In comparing the Christians’ ecstasy to research subjects who practised Tantric sex, MacKnee concluded that Christian sex was more fulfilling.
Why? Because Tantric sex encourages men and women not to reach orgasm.
Christian sex does.
“It appears that the peaks of sexual and spiritual connection among Christians were more holistic,” MacKnee wrote in his scholarly paper, “involving full body gratification as well as emotional and spiritual highs.”
Furthermore, MacKnee concluded, “This study demonstrates that peak sexual union requires mutual trust in the security of a committed relationship with another person, just as spiritual union requires unquestioned trust in God.”
Which leads us to the controversial topics — for a man who attends an Evangelical Free Church and teaches at TWU — of sex outside marriage and homosexual sexuality.
Trinity Western University, where MacKnee has taught for many years, requires students and faculty to restrict sex to heterosexual marriage. MacKnee calls such rules “guidelines.”
Asked whether sex could have a peak sacred quality outside heterosexual marriage, including in gay and lesbian relationships, MacKnee replied:
“I think God desires sex to be as whole and complete as possible, to include the whole body, mind and soul. Why settle for something less — for just physical pleasure — when you can have the whole thing?”
That’s about as far as we got with that line of questioning.
Shifting the topic, MacKnee said his current research is into female sexual esteem, including among Christians, and how males who are hurt in relationships often succumb to pornography addictions.
He doesn’t want to “deliver” Christians, or anyone, from the temptations of sex.
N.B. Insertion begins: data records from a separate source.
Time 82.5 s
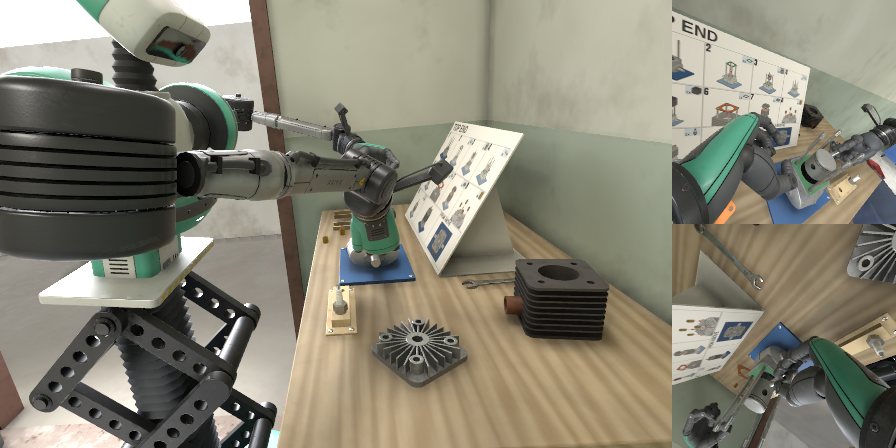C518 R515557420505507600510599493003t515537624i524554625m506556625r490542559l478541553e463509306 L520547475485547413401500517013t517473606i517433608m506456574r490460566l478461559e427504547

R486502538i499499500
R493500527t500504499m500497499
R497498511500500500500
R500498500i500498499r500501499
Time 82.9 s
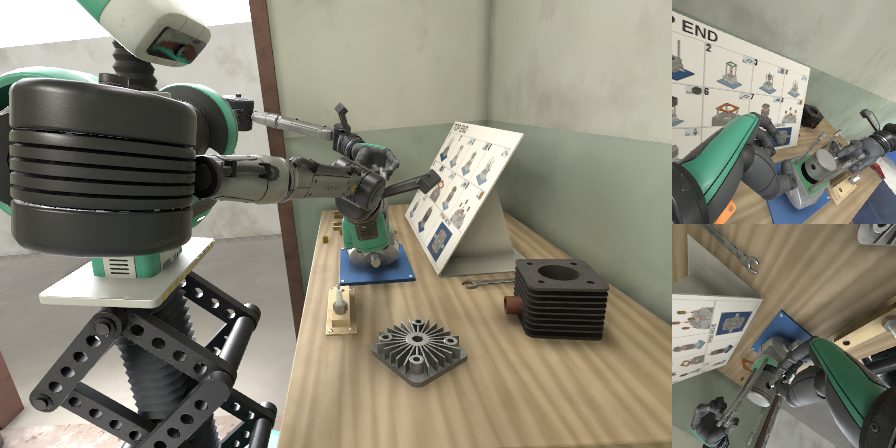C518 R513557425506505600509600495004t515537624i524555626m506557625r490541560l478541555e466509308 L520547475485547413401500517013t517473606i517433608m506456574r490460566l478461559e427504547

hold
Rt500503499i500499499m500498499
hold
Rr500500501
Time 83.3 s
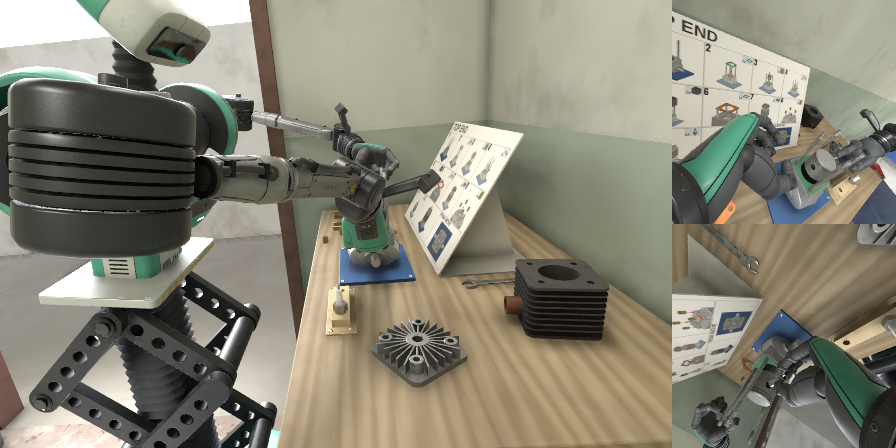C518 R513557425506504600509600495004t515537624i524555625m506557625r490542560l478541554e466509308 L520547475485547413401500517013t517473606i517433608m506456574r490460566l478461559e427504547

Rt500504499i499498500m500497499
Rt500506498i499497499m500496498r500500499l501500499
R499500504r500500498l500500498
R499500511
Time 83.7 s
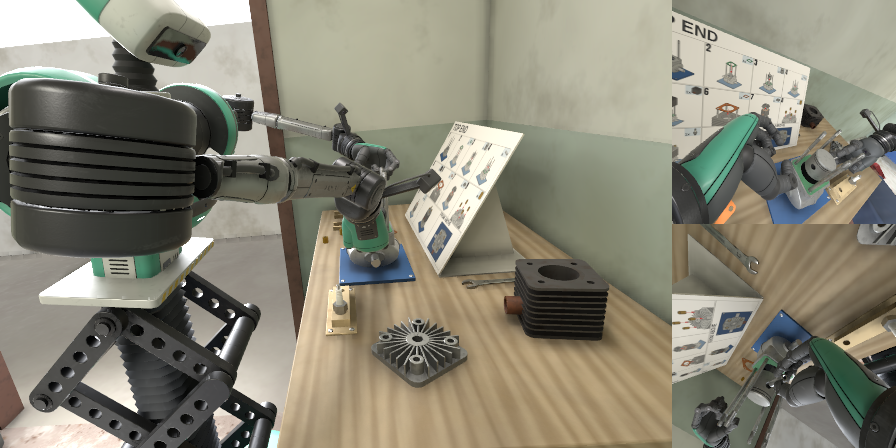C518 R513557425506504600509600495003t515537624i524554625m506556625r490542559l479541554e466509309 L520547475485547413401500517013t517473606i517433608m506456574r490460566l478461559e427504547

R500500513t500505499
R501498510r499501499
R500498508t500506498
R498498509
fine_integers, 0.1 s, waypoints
Ultimately, he wants to help them fulfill their sacred desires. In that way, he believes biblical laws against such things as promiscuity and adultery were not prohibitions against pleasure.
Rather, he maintains they were guidelines designed to help humans attain deeper pleasures, which he believes can be found in sexual intimacy within the unity and security of marriage.
But what about the sexuality of Jesus, who the New Testament says never married?
“I think Jesus was celibate, but that doesn’t mean he wasn’t sexual,” MacKnee said.
Jesus appeared highly sensual, he said. “People loved him and were in awe of him. I think there was a lot of sexual energy there.”
As in Celtic Christian tradition, MacKnee believes being sensual and sexual creates a “thin zone” between humans and God, reducing the usually thick barrier between this world and the sacred realm.
And should there be any doubt, MacKnee makes it clear he has experienced this spiritual connection himself, along with his wife.
“In our own life,” he said, “we’ve found the more we’re connected with God, the better our sex lives.”